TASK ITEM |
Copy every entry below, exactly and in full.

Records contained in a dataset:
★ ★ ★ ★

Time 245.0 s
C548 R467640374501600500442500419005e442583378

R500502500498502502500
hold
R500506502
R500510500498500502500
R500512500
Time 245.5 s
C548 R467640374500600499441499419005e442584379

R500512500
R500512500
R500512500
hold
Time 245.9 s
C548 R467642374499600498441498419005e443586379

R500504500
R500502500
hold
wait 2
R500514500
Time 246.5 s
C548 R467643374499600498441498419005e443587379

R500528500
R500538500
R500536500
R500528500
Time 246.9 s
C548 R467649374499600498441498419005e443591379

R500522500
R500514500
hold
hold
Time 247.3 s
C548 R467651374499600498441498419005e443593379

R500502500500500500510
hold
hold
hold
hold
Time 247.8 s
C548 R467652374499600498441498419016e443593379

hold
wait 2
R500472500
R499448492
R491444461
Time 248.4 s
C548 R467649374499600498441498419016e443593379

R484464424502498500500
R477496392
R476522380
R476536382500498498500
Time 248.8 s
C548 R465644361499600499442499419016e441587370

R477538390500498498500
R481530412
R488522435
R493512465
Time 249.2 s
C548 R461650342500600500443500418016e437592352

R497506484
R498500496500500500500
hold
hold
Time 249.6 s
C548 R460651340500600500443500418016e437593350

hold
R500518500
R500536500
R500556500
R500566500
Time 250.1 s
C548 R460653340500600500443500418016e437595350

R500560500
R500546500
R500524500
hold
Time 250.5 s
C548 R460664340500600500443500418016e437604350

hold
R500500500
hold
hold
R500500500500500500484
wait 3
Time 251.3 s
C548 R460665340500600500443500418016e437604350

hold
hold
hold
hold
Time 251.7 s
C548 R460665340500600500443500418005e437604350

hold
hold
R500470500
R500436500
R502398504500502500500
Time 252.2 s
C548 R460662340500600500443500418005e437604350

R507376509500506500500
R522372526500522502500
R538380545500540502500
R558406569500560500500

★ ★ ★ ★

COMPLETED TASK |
Time 245.0 s
C548 R467640374501600500442500419005e442583378

R500502500498502502500
hold
R500506502
R500510500498500502500
R500512500
Time 245.5 s
C548 R467640374500600499441499419005e442584379

R500512500
R500512500
R500512500
hold
Time 245.9 s
C548 R467642374499600498441498419005e443586379

R500504500
R500502500
hold
wait 2
R500514500
Time 246.5 s
C548 R467643374499600498441498419005e443587379

R500528500
R500538500
R500536500
R500528500
Time 246.9 s
C548 R467649374499600498441498419005e443591379

R500522500
R500514500
hold
hold
Time 247.3 s
C548 R467651374499600498441498419005e443593379

R500502500500500500510
hold
hold
hold
hold
Time 247.8 s
C548 R467652374499600498441498419016e443593379

hold
wait 2
R500472500
R499448492
R491444461
Time 248.4 s
C548 R467649374499600498441498419016e443593379

R484464424502498500500
R477496392
R476522380
R476536382500498498500
Time 248.8 s
C548 R465644361499600499442499419016e441587370

R477538390500498498500
R481530412
R488522435
R493512465
Time 249.2 s
C548 R461650342500600500443500418016e437592352

R497506484
R498500496500500500500
hold
hold
Time 249.6 s
C548 R460651340500600500443500418016e437593350

hold
R500518500
R500536500
R500556500
R500566500
Time 250.1 s
C548 R460653340500600500443500418016e437595350

R500560500
R500546500
R500524500
hold
Time 250.5 s
C548 R460664340500600500443500418016e437604350

hold
R500500500
hold
hold
R500500500500500500484
wait 3
Time 251.3 s
C548 R460665340500600500443500418016e437604350

hold
hold
hold
hold
Time 251.7 s
C548 R460665340500600500443500418005e437604350

hold
hold
R500470500
R500436500
R502398504500502500500
Time 252.2 s
C548 R460662340500600500443500418005e437604350

R507376509500506500500
R522372526500522502500
R538380545500540502500
R558406569500560500500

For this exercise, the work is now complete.